A. Référence de la décision
- Cour de cassation,
- Ordonnance du 22 Juillet 1986
- Numéro d’inscription au répertoire général : 84-15.031
B. Parties
- Demanderesse :
- Compagnie des courtiers interprètes et conducteurs de navires et courtiers jurés d’assurances de Rouen
- Défenderesse :
- Société Jules Roy
C. Contexte et objet de la décision
- Litige portant sur les activités de la société Jules Roy, qui a effectué des opérations de conduite en douane pour des navires étrangers dans le port de Rouen.

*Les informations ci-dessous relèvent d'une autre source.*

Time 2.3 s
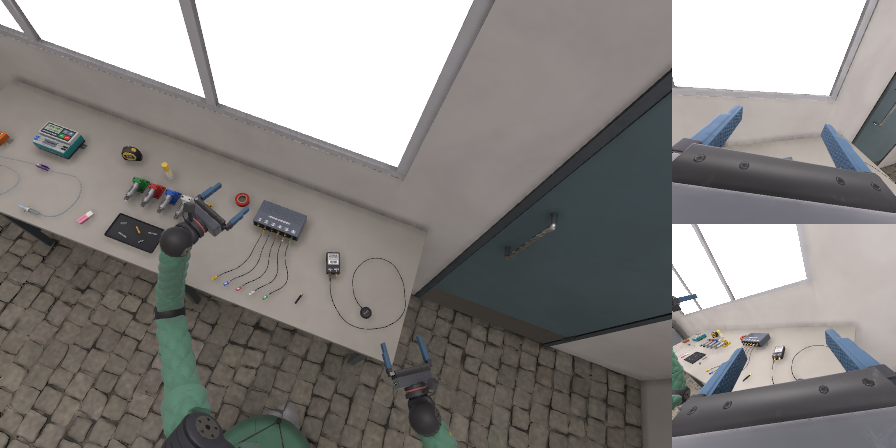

- La demanderesse conteste que ces opérations aient été faites en violation du monopole des courtiers établi par le Code de commerce.
D. Moyens des parties
- Demande de réparation :
- La Compagnie des courtiers argue que la société Jules Roy a violé son monopole en réalisant des opérations de douane en dehors des limites de la commune de Rouen.
- Agrément des textes :
- La société Jules Roy soutient que les articles du Code de commerce ne précisent pas que l’activité des courtiers doit se limiter aux bornes territoriales de Rouen.
E. Réponse de la Cour
- Cassation de l’arrêt de la Cour d’appel de Rouen :
- La Cour a conclu que le monopole des courtiers interprètes ne saurait s’étendre à d’autres ports ou zones qui ne dépendent pas directement de la ville de Rouen.
- Les opérations de la société Jules Roy avaient été accomplies pour des navires amarrés dans des communes autres que celle de Rouen, ce qui constituait une violation des dispositions légales en vigueur.
F. Conclusion
- Annulation de l’arrêt du 24 mai 1984.
- La Cour affirme que l’exercice du privilège des courtiers est limité au port lié à leur ville d’établissement.